El peso argentino, por su relación fija con el dólar, no se devaluó en ese período. Así, la mano de obra local cuando se la medía en otras monedas diferentes de la americana. Por caso, entre 1999 y 2001 el salario industrial promedio subió de 1.000 a 1.200 euros. En 2002 bajó a 370 euros, se ubicó en 1.800 euros en 2015 y en 2019 se encuentra en torno a 1.000 euros. Dijo que entre 2003 y 2008 aumentó mucho el empleo industrial, cuando el salario se hallaba en niveles muy bajos. “Cuando en 2008 el salario recuperó el nivel de 2001, en moneda dura, se estancó la creación de empleo industrial, y comenzó a caer, en promedio, desde 2012, cuando el salario argentino ya había perdido competitividad”, explicó.

Desde su punto de vista, la competitividad cambiaria y, por ende, el costo salarial, influyó mucho en la evolución del empleo. “Cuando el costo salarial, medido en moneda dura, se ubicó en niveles muy bajos en 2002, permitió en años siguientes que subas salariales mejoraran el nivel de actividad en el mercado interno, sin poner en riesgo la competitividad industrial”, dijo. Y opinó: “Cuando el salario sobrepasó el nivel de finales de la Convertibilidad, se estancó la creación de empleo industrial. Cuando el salario superó notablemente dichos niveles, el empleo industrial directamente cayó, porque lo que se ganaba de actividad en el mercado interno se compensaba por la caída en el empleo ligado a las exportaciones industriales, y a los sustitutos de importaciones”.

Aseguró que “la suba de salarios en moneda dura entre 2003 y 2015 fue posible porque se partió de salarios absolutamente licuados tras la devaluación y porque en ese período los precios de las commodities alcanzaron niveles récord”.

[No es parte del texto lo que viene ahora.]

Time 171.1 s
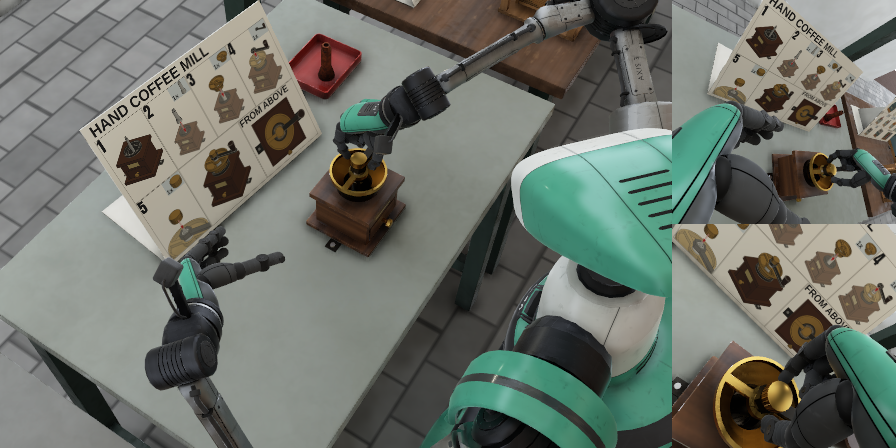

“Como se discute en Argentina desde hace décadas, existe un salario de equilibrio para el sector externo. Cuando se intenta sobrepasar ese nivel, se generan pérdidas de competitividad que terminan llevando a una crisis externa, que termina con una devaluación de la moneda, reduce el costo salarial, y permite revertir temporalmente las cuentas externas, por mayores exportaciones, pero especialmente por menores importaciones”, dijo.

Capello dijo que “la experiencia de las últimas décadas en materia de competitividad cambiaria, costos salariales y empleo industrial, llevan a concluir que la política de salarios y tipo de cambio deberían calibrarse para evitar situaciones insostenibles que lleven a crisis que derivan en caída de salarios y mayor pobreza”.